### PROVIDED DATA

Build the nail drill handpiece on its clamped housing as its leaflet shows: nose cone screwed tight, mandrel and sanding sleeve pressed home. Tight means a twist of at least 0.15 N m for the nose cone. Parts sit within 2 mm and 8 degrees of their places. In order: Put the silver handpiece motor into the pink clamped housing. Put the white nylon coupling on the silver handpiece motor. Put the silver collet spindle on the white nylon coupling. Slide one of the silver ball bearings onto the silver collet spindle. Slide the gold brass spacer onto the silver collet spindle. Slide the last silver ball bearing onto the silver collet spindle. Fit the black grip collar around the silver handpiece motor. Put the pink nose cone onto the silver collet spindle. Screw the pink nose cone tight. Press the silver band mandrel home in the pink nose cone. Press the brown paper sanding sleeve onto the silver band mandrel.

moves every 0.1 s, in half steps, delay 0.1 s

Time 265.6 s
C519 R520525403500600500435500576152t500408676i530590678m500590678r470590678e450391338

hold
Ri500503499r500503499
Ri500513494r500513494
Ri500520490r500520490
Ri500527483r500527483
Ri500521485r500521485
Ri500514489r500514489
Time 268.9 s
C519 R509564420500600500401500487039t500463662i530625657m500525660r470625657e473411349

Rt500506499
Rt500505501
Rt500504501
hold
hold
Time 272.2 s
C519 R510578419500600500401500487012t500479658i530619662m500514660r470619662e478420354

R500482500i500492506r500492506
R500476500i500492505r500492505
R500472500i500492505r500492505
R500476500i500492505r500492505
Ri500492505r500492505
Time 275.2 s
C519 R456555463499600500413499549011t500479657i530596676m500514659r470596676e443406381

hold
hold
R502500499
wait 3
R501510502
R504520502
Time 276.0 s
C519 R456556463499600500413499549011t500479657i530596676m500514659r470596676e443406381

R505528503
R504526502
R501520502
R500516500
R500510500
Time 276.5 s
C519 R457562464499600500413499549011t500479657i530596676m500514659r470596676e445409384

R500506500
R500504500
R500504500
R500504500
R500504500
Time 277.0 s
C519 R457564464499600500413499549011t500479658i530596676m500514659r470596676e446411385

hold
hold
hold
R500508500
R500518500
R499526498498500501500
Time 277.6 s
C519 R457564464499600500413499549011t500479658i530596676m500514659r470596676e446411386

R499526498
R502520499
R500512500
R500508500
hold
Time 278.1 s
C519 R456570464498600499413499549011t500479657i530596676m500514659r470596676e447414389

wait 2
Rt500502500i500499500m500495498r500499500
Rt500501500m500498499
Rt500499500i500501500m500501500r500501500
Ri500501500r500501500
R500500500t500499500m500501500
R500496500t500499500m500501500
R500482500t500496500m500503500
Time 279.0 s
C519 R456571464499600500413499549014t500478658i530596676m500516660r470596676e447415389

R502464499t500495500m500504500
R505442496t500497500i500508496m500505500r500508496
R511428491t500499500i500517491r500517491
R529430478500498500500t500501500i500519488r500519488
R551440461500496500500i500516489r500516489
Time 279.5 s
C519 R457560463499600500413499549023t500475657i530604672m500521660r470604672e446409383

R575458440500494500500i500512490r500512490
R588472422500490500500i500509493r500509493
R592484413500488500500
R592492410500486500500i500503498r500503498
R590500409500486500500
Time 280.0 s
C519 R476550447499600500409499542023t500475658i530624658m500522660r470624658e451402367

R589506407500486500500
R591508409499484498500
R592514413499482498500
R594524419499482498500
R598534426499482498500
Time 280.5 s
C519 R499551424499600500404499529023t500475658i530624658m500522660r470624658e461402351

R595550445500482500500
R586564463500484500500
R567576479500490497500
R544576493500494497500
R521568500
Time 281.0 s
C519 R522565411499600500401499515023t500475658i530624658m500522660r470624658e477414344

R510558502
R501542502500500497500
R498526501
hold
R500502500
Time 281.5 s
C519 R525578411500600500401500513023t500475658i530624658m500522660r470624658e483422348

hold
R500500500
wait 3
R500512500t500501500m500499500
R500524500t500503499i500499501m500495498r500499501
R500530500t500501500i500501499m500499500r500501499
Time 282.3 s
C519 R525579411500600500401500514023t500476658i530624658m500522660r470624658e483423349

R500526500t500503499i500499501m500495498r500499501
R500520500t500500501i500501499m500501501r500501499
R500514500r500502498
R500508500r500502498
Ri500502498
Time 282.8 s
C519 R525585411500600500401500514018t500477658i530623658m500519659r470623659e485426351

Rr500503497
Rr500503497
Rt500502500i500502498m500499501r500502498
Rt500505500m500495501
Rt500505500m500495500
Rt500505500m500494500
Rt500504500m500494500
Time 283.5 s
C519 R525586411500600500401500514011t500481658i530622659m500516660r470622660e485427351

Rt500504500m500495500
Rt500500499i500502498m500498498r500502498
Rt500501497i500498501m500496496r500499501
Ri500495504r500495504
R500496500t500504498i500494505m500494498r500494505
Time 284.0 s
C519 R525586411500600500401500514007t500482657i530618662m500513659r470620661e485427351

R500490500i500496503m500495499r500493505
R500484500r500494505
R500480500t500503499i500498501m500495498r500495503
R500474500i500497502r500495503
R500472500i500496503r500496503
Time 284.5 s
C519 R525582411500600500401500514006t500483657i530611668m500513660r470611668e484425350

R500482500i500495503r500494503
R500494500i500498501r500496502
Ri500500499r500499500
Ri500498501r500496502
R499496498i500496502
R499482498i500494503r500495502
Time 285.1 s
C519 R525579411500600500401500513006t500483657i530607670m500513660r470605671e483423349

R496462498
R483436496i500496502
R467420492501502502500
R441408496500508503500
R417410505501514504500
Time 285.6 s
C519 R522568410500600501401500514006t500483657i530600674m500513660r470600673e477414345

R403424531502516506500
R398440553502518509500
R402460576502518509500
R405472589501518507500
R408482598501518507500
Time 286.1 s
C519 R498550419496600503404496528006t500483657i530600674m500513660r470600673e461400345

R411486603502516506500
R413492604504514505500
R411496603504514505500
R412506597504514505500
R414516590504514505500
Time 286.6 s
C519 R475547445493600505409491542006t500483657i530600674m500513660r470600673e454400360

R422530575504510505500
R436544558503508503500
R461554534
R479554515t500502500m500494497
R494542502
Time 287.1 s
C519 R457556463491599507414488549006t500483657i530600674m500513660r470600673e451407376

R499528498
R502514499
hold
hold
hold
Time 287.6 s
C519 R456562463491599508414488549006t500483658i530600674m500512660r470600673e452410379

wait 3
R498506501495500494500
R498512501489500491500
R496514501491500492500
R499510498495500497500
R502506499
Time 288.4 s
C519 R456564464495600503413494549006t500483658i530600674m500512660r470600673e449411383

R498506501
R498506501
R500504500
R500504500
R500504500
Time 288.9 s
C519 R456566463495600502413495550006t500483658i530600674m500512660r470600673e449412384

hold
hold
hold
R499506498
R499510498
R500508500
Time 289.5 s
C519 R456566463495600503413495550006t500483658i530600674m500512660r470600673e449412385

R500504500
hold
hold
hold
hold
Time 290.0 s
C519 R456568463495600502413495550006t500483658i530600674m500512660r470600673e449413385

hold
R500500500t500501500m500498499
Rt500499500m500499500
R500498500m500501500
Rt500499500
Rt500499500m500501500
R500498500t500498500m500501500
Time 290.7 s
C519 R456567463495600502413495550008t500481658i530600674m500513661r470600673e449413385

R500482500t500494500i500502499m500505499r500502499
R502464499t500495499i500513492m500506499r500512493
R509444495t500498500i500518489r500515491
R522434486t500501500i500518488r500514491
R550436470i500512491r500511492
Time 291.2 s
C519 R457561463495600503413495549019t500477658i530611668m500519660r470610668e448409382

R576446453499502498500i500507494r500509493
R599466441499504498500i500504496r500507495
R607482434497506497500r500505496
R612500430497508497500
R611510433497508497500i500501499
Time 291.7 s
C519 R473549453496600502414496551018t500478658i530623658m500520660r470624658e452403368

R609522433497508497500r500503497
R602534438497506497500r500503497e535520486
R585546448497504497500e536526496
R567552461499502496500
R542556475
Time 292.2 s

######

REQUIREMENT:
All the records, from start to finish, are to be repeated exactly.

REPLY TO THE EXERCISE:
Build the nail drill handpiece on its clamped housing as its leaflet shows: nose cone screwed tight, mandrel and sanding sleeve pressed home. Tight means a twist of at least 0.15 N m for the nose cone. Parts sit within 2 mm and 8 degrees of their places. In order: Put the silver handpiece motor into the pink clamped housing. Put the white nylon coupling on the silver handpiece motor. Put the silver collet spindle on the white nylon coupling. Slide one of the silver ball bearings onto the silver collet spindle. Slide the gold brass spacer onto the silver collet spindle. Slide the last silver ball bearing onto the silver collet spindle. Fit the black grip collar around the silver handpiece motor. Put the pink nose cone onto the silver collet spindle. Screw the pink nose cone tight. Press the silver band mandrel home in the pink nose cone. Press the brown paper sanding sleeve onto the silver band mandrel.

moves every 0.1 s, in half steps, delay 0.1 s

Time 265.6 s
C519 R520525403500600500435500576152t500408676i530590678m500590678r470590678e450391338

hold
Ri500503499r500503499
Ri500513494r500513494
Ri500520490r500520490
Ri500527483r500527483
Ri500521485r500521485
Ri500514489r500514489
Time 268.9 s
C519 R509564420500600500401500487039t500463662i530625657m500525660r470625657e473411349

Rt500506499
Rt500505501
Rt500504501
hold
hold
Time 272.2 s
C519 R510578419500600500401500487012t500479658i530619662m500514660r470619662e478420354

R500482500i500492506r500492506
R500476500i500492505r500492505
R500472500i500492505r500492505
R500476500i500492505r500492505
Ri500492505r500492505
Time 275.2 s
C519 R456555463499600500413499549011t500479657i530596676m500514659r470596676e443406381

hold
hold
R502500499
wait 3
R501510502
R504520502
Time 276.0 s
C519 R456556463499600500413499549011t500479657i530596676m500514659r470596676e443406381

R505528503
R504526502
R501520502
R500516500
R500510500
Time 276.5 s
C519 R457562464499600500413499549011t500479657i530596676m500514659r470596676e445409384

R500506500
R500504500
R500504500
R500504500
R500504500
Time 277.0 s
C519 R457564464499600500413499549011t500479658i530596676m500514659r470596676e446411385

hold
hold
hold
R500508500
R500518500
R499526498498500501500
Time 277.6 s
C519 R457564464499600500413499549011t500479658i530596676m500514659r470596676e446411386

R499526498
R502520499
R500512500
R500508500
hold
Time 278.1 s
C519 R456570464498600499413499549011t500479657i530596676m500514659r470596676e447414389

wait 2
Rt500502500i500499500m500495498r500499500
Rt500501500m500498499
Rt500499500i500501500m500501500r500501500
Ri500501500r500501500
R500500500t500499500m500501500
R500496500t500499500m500501500
R500482500t500496500m500503500
Time 279.0 s
C519 R456571464499600500413499549014t500478658i530596676m500516660r470596676e447415389

R502464499t500495500m500504500
R505442496t500497500i500508496m500505500r500508496
R511428491t500499500i500517491r500517491
R529430478500498500500t500501500i500519488r500519488
R551440461500496500500i500516489r500516489
Time 279.5 s
C519 R457560463499600500413499549023t500475657i530604672m500521660r470604672e446409383

R575458440500494500500i500512490r500512490
R588472422500490500500i500509493r500509493
R592484413500488500500
R592492410500486500500i500503498r500503498
R590500409500486500500
Time 280.0 s
C519 R476550447499600500409499542023t500475658i530624658m500522660r470624658e451402367

R589506407500486500500
R591508409499484498500
R592514413499482498500
R594524419499482498500
R598534426499482498500
Time 280.5 s
C519 R499551424499600500404499529023t500475658i530624658m500522660r470624658e461402351

R595550445500482500500
R586564463500484500500
R567576479500490497500
R544576493500494497500
R521568500
Time 281.0 s
C519 R522565411499600500401499515023t500475658i530624658m500522660r470624658e477414344

R510558502
R501542502500500497500
R498526501
hold
R500502500
Time 281.5 s
C519 R525578411500600500401500513023t500475658i530624658m500522660r470624658e483422348

hold
R500500500
wait 3
R500512500t500501500m500499500
R500524500t500503499i500499501m500495498r500499501
R500530500t500501500i500501499m500499500r500501499
Time 282.3 s
C519 R525579411500600500401500514023t500476658i530624658m500522660r470624658e483423349

R500526500t500503499i500499501m500495498r500499501
R500520500t500500501i500501499m500501501r500501499
R500514500r500502498
R500508500r500502498
Ri500502498
Time 282.8 s
C519 R525585411500600500401500514018t500477658i530623658m500519659r470623659e485426351

Rr500503497
Rr500503497
Rt500502500i500502498m500499501r500502498
Rt500505500m500495501
Rt500505500m500495500
Rt500505500m500494500
Rt500504500m500494500
Time 283.5 s
C519 R525586411500600500401500514011t500481658i530622659m500516660r470622660e485427351

Rt500504500m500495500
Rt500500499i500502498m500498498r500502498
Rt500501497i500498501m500496496r500499501
Ri500495504r500495504
R500496500t500504498i500494505m500494498r500494505
Time 284.0 s
C519 R525586411500600500401500514007t500482657i530618662m500513659r470620661e485427351

R500490500i500496503m500495499r500493505
R500484500r500494505
R500480500t500503499i500498501m500495498r500495503
R500474500i500497502r500495503
R500472500i500496503r500496503
Time 284.5 s
C519 R525582411500600500401500514006t500483657i530611668m500513660r470611668e484425350

R500482500i500495503r500494503
R500494500i500498501r500496502
Ri500500499r500499500
Ri500498501r500496502
R499496498i500496502
R499482498i500494503r500495502
Time 285.1 s
C519 R525579411500600500401500513006t500483657i530607670m500513660r470605671e483423349

R496462498
R483436496i500496502
R467420492501502502500
R441408496500508503500
R417410505501514504500
Time 285.6 s
C519 R522568410500600501401500514006t500483657i530600674m500513660r470600673e477414345

R403424531502516506500
R398440553502518509500
R402460576502518509500
R405472589501518507500
R408482598501518507500
Time 286.1 s
C519 R498550419496600503404496528006t500483657i530600674m500513660r470600673e461400345

R411486603502516506500
R413492604504514505500
R411496603504514505500
R412506597504514505500
R414516590504514505500
Time 286.6 s
C519 R475547445493600505409491542006t500483657i530600674m500513660r470600673e454400360

R422530575504510505500
R436544558503508503500
R461554534
R479554515t500502500m500494497
R494542502
Time 287.1 s
C519 R457556463491599507414488549006t500483657i530600674m500513660r470600673e451407376

R499528498
R502514499
hold
hold
hold
Time 287.6 s
C519 R456562463491599508414488549006t500483658i530600674m500512660r470600673e452410379

wait 3
R498506501495500494500
R498512501489500491500
R496514501491500492500
R499510498495500497500
R502506499
Time 288.4 s
C519 R456564464495600503413494549006t500483658i530600674m500512660r470600673e449411383

R498506501
R498506501
R500504500
R500504500
R500504500
Time 288.9 s
C519 R456566463495600502413495550006t500483658i530600674m500512660r470600673e449412384

hold
hold
hold
R499506498
R499510498
R500508500
Time 289.5 s
C519 R456566463495600503413495550006t500483658i530600674m500512660r470600673e449412385

R500504500
hold
hold
hold
hold
Time 290.0 s
C519 R456568463495600502413495550006t500483658i530600674m500512660r470600673e449413385

hold
R500500500t500501500m500498499
Rt500499500m500499500
R500498500m500501500
Rt500499500
Rt500499500m500501500
R500498500t500498500m500501500
Time 290.7 s
C519 R456567463495600502413495550008t500481658i530600674m500513661r470600673e449413385

R500482500t500494500i500502499m500505499r500502499
R502464499t500495499i500513492m500506499r500512493
R509444495t500498500i500518489r500515491
R522434486t500501500i500518488r500514491
R550436470i500512491r500511492
Time 291.2 s
C519 R457561463495600503413495549019t500477658i530611668m500519660r470610668e448409382

R576446453499502498500i500507494r500509493
R599466441499504498500i500504496r500507495
R607482434497506497500r500505496
R612500430497508497500
R611510433497508497500i500501499
Time 291.7 s
C519 R473549453496600502414496551018t500478658i530623658m500520660r470624658e452403368

R609522433497508497500r500503497
R602534438497506497500r500503497e535520486
R585546448497504497500e536526496
R567552461499502496500
R542556475
Time 292.2 s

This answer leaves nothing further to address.